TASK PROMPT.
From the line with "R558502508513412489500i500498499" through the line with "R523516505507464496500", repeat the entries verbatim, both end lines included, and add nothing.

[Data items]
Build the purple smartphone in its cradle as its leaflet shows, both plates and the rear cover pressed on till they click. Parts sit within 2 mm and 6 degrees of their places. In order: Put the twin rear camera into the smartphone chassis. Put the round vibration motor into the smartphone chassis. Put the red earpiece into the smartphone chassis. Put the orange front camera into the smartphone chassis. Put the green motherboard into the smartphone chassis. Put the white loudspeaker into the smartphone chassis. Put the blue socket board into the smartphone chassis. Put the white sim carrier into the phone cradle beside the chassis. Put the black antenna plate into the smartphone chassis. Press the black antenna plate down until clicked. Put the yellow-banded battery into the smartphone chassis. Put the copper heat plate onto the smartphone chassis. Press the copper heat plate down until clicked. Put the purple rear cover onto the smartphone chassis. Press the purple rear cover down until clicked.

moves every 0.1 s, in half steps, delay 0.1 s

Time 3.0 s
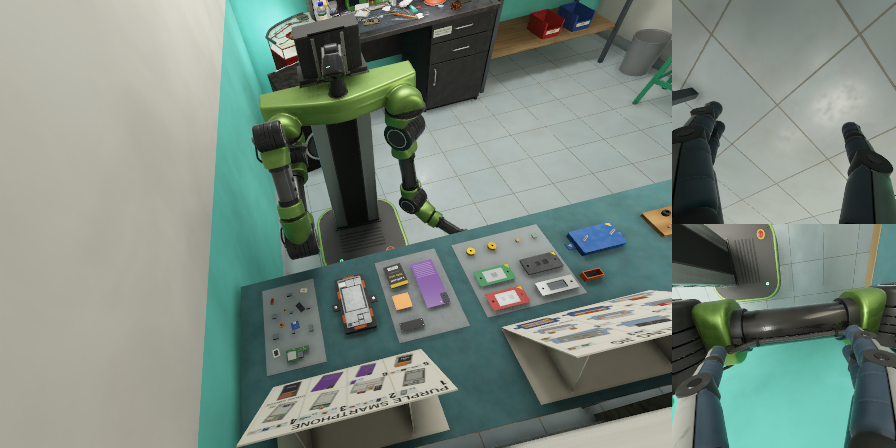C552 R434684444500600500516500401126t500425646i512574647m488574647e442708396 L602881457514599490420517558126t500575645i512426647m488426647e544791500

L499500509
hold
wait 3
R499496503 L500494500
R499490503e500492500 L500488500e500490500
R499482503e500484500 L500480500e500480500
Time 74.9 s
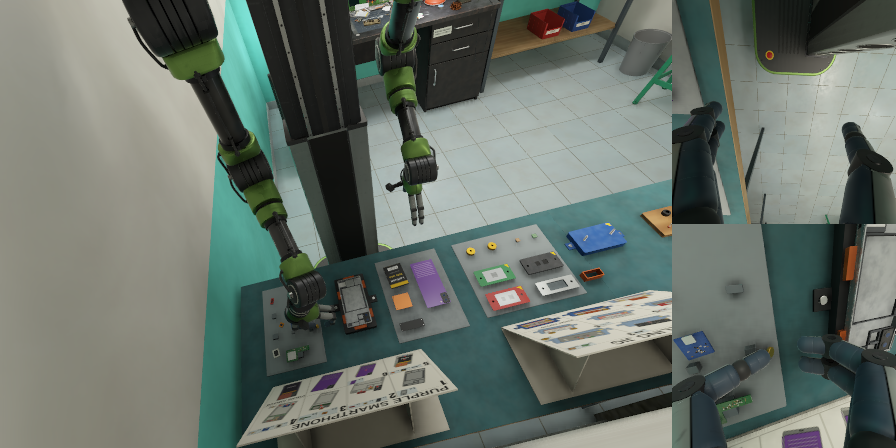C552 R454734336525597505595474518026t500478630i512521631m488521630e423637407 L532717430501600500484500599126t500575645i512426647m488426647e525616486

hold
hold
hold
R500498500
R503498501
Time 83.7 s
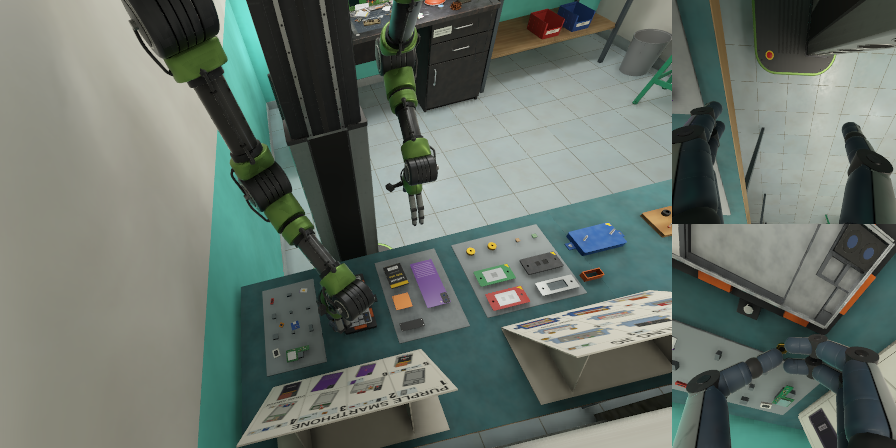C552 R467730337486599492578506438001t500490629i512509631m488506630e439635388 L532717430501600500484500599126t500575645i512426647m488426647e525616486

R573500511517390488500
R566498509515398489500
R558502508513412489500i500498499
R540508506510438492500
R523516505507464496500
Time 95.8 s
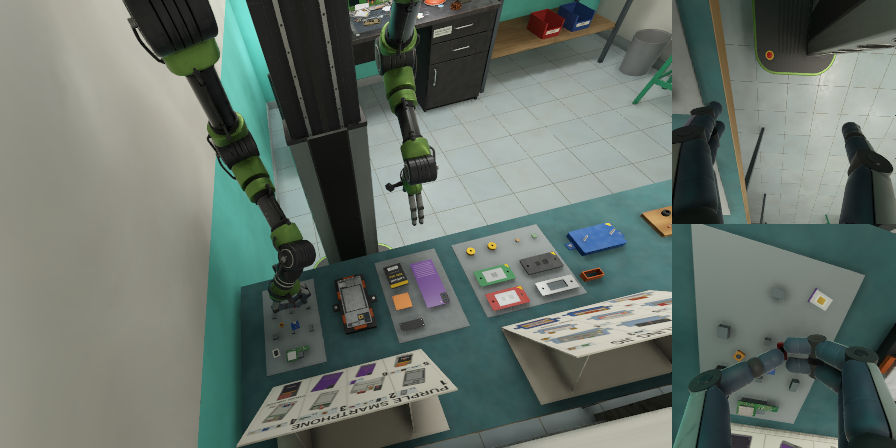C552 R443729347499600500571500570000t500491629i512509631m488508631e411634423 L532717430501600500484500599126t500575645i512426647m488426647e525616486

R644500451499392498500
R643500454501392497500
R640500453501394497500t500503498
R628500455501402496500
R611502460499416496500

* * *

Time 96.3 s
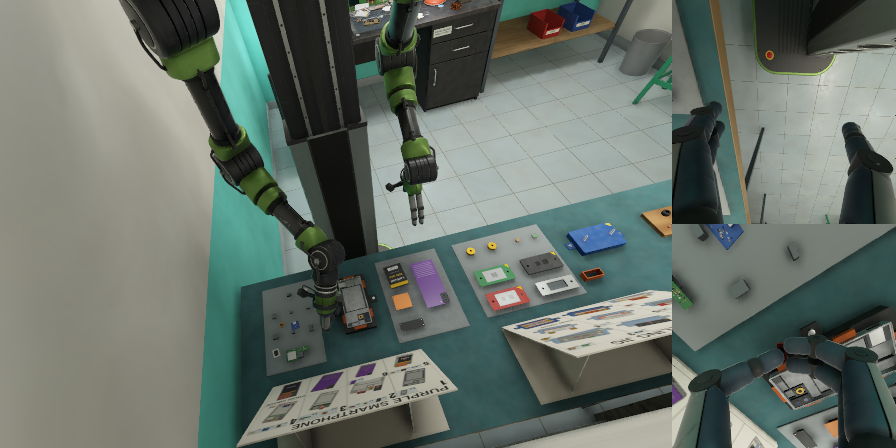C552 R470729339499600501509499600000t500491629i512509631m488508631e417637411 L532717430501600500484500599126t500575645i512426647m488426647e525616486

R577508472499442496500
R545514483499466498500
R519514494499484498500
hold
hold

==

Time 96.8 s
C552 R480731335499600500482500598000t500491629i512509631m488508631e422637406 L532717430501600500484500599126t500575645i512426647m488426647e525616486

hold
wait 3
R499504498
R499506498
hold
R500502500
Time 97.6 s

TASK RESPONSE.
R558502508513412489500i500498499
R540508506510438492500
R523516505507464496500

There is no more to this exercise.